Australia Says “No” to Taking Gitmo Detainees
“Assessing those requests from a case-by-case basis, they had not met our stringent national security and immigration criteria and have been rejected,” Julia Gillard said, according to Reuters.
Australia’s opposition party, along with many citizens, were displeased with the government for thinking about accepting any detainees, Reuters said.
While Australian officials have refused requests, others are urging their country to take detainees. Lord Peter Henry Goldsmith, the United Kingdom’s former attorney general, said his country should take detainees: “if it’s necessary in order to close this camp, which has become a symbol of injustice, and it is part of an international scheme in which other countries play their part, then I think we ought to do so, yes.”
The camp continues to damage the United States and Britain, Goldsmith told the BBC Radio 4 Today show, by being protrayed as a symbol of Western oppression in recruiting for terrorism.

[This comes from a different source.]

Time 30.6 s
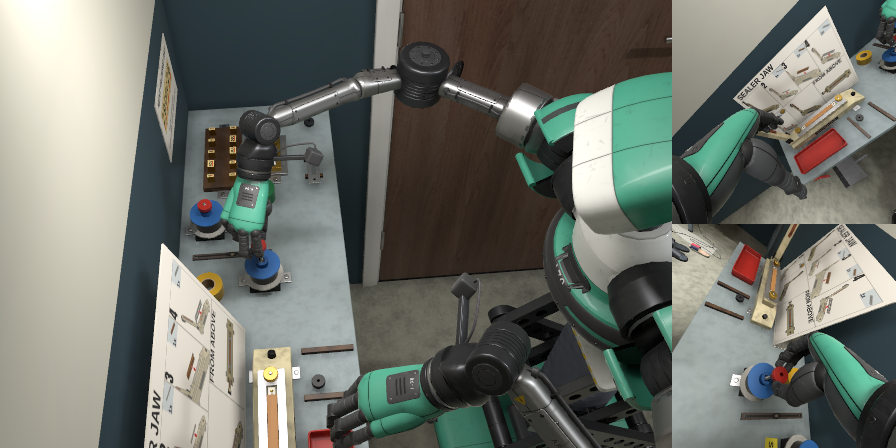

The Cuba-based detainment center has become a focal point of international criticism for allegations of detainee abuse and an inadequate legal system for prisoners, and has been a symbol of the debate over what constitutes torture and a violation of human rights.
However, recent remarks by EU officials and Australian Prime Minister Julia Gillard signaled a new willingness to participate in the closure of the camp by accepting prisioners that would otherwise be sent to the United States for trial, raising a host of legal concerns.
Since opening in 2002, the military center has held a total of about 750 prisoners, many captured during military campaigns in Afghanistan and Iraq. The facility currently holds 255 prisoners, including 50 that have already been found "not guilty" but have been unable to be repatriated for fear of persecution.
A staple of both campaigns during the presidential election, the closure of Guantanamo Bay has received widespread international support, especially among human rights groups who banded together to issue an appeal to Obama to take action immediately after taking office.
Yet while the intent exists, what has remained unclear is how the new administration could proceed and what would become of the prisoners still awaiting trial, or those deemed too dangerous to release.
These challenges appeared so great that after reviewing a Supreme Court ruling that said all remaining prisoners had the right to habeas corpus appeals, President George W. Bush stated that although he would like to close the prison, there was no way to do so now or any time soon.
Currently, the trial system at Guantanamo requires prisoners to face Combatant Status Review Tribunals—the source of the lack of legal representation of detainees and the camp’s secrecy.
While not complete, early reports about Obama’s plan would send some prisoners back to their countries of origin and require open trials of the prisoners in the United States.
Reports have also included the creation of a possible “terrorism court” to try the remaining detainees, though details of what this would constitute remain unclear.
According to CBS legal analyst Andrew Cohen, these courts would “bring them here to the States and prosecute them in semi-secret terror-law courts, overseen by civilian judges with FISA-like terror-law backgrounds.”
Critics and members of the Bush administration have pointed to the new legal rights possibly awarded to the prisoners, should they be held on U.S. soil, as the largest challenge and deterrent to closing the facility.
Meanwhile, supporters of the closure have expressed doubts about the creation of an entirely new legal system for detainees, arguing that the Guantanamo system has proven that a new legal framework is no substitute for what already exists.
“I think that creating a new alternative court system in response to the abject failure of Guantanamo would be a profound mistake,” Jonathan Hafetz, an American Civil Liberties Union attorney who represents detainees, told the Associated Press. “The last eight years are a testament to the problems of trying to create new systems.”
Further, the question of where the detainees could be held and tried has made Guantanamo’s closure all the more complicated. In addition to opposition to relocation from within the United States, with members of Congress voicing their strong displeasure with plans to move detainees to their respective states, some prisoners face the challenge of having no country to which they may return home.
Notably, a number of Uighur prisoners, members of a predominantly Muslim ethnicity in the west of China, have been found not to be a threat, but have appealed not to return to China for fear of persecution. They were captured in Afghanistan in 2001 while living there as refugees. Few countries have opened their borders to the Uighurs for fear of souring ties with China, however, leaving the United States to house them.
Former legal advisor at Guantanamo Kyndra Miller Rotunda used the pages of The Washington Times to express her strong belief that the detention system must stay open, citing the presence of human rights observers and its safe distance from the United States as reason enough not to shutter the facility.